Dr. Kira Hoffman, a postdoctoral fellow with University of British Columbia’s Faculty of Forestry from Smithers has teamed up with a group of authors to research wildfires in Canada.

The research found that Canada needs Indigenous-led stewardship to better manage wildfire risks and promote healthy ecosystems.

Dr. Hoffman and other authors reviewed fire management practices and recent wildfires across the Country.

Additionally, the authors are recommending the revival of cultural burning which is using fire on the landscape to achieve certain cultural objectives.

She said that we’re really good at supporting fire suppression but we have kind of neglected the need for proactive fire management.

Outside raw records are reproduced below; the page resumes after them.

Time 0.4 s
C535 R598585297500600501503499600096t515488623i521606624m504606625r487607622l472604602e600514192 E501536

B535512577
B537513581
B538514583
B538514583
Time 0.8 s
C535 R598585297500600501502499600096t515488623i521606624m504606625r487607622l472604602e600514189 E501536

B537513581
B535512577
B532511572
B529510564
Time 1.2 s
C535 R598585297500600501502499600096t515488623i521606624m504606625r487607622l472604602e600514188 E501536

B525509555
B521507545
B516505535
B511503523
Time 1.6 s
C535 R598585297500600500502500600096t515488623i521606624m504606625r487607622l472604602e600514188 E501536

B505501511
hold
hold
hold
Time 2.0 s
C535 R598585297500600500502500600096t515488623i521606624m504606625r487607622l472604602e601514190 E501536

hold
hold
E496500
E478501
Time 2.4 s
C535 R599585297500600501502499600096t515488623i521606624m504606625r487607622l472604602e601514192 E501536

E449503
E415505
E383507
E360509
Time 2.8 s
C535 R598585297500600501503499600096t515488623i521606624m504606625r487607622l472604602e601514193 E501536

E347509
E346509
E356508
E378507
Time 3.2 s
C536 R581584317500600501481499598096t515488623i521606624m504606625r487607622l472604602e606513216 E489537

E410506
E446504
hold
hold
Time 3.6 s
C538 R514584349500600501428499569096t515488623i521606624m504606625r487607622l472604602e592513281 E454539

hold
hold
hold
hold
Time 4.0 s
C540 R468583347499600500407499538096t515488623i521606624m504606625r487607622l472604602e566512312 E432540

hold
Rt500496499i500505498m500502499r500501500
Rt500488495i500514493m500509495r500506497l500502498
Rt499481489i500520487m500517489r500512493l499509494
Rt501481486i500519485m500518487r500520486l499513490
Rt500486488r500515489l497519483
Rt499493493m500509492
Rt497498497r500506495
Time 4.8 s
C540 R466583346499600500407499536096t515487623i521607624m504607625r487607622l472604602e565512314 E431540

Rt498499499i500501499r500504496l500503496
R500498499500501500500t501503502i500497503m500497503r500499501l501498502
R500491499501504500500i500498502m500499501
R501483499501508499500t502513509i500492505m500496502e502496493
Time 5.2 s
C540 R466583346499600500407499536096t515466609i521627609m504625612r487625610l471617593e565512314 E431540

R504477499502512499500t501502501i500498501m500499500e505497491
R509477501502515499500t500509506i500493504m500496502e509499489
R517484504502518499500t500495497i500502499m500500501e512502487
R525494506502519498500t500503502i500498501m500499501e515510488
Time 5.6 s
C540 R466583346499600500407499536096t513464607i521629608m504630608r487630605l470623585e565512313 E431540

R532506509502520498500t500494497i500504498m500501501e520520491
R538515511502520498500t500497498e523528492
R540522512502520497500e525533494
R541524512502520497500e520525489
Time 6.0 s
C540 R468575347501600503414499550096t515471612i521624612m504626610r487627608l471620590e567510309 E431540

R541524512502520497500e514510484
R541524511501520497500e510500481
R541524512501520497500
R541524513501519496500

“I think it really starts at re-examining the public perception of fire, how we implement fire on crown land and so, BC and Canada has really fallen behind in our application of controlled fire,” Dr. Hoffman said.

“It’s really an issue that’s related to Indigenous sovereignty, it’s related to food security and it’s related to a whole bunch of laws that govern fire on the land and so it highlights the need to have co-government, the co-management of broader Indigenous territories on crown land,” she said.

Dr. Hoffman added that it also talks about barriers to accessing training, barriers to being acknowledged for expertise outside of Western perspective.

She also said that the province seeing three of the worst wildfire seasons on record in the last five years made the authors realize we are in this new era of wildfire.

“If we don’t start applying controlled fire or using fire to enhance ecosystems they’re going to be destroyed and so instead of constantly using wildfire mitigation techniques they’re just only from the western perspective, why not look at these managements that have existed for thousands of years?,” Dr. Hoffman said.

She added that the barriers mentioned in the research are not the only ones that exist.